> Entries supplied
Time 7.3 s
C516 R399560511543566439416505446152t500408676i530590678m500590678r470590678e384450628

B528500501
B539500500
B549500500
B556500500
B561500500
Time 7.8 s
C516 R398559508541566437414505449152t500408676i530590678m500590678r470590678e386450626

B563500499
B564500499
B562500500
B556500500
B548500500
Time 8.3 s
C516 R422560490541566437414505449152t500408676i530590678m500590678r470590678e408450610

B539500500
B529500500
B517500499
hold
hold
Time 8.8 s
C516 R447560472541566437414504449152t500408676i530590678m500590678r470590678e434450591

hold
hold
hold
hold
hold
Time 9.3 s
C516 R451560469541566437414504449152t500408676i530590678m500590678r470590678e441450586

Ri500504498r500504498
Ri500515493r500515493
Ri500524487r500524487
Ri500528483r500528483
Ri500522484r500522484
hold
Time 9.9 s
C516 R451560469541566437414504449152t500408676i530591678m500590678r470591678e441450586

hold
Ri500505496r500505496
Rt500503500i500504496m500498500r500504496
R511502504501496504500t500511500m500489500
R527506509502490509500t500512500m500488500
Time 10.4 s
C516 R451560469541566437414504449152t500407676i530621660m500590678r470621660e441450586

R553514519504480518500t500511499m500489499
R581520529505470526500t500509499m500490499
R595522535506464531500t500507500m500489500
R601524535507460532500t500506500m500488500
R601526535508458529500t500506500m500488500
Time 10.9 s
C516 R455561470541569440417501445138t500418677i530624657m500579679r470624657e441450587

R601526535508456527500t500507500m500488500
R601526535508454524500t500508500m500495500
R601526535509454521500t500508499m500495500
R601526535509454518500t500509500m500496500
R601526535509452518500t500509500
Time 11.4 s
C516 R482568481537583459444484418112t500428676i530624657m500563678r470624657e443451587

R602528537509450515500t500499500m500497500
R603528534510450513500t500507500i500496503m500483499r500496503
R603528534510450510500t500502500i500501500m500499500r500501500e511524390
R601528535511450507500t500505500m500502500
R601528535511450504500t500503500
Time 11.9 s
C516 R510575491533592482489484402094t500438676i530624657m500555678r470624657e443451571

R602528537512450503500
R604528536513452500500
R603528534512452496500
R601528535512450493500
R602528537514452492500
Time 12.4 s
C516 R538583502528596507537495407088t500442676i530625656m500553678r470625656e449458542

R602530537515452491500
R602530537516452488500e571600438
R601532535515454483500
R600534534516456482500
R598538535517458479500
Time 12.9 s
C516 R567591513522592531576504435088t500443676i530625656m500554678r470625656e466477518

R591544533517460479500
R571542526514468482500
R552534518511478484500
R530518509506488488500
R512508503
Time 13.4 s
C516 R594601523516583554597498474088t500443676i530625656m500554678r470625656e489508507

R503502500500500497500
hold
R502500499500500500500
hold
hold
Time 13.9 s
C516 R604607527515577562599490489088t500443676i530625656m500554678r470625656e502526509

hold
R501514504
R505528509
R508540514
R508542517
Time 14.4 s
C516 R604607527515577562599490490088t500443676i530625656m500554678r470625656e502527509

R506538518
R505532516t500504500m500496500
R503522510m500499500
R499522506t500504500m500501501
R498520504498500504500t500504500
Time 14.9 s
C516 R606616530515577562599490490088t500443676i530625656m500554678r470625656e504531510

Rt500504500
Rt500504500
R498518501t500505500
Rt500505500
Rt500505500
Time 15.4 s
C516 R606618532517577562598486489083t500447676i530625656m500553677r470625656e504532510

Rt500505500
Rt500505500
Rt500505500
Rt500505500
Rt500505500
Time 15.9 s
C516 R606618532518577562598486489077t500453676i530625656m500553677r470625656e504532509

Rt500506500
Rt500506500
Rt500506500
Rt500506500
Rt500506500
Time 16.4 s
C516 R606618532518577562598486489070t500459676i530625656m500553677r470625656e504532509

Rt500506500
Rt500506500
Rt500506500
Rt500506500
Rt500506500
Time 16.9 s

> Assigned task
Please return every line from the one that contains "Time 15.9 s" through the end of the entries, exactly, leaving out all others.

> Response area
Time 15.9 s
C516 R606618532518577562598486489077t500453676i530625656m500553677r470625656e504532509

Rt500506500
Rt500506500
Rt500506500
Rt500506500
Rt500506500
Time 16.4 s
C516 R606618532518577562598486489070t500459676i530625656m500553677r470625656e504532509

Rt500506500
Rt500506500
Rt500506500
Rt500506500
Rt500506500
Time 16.9 s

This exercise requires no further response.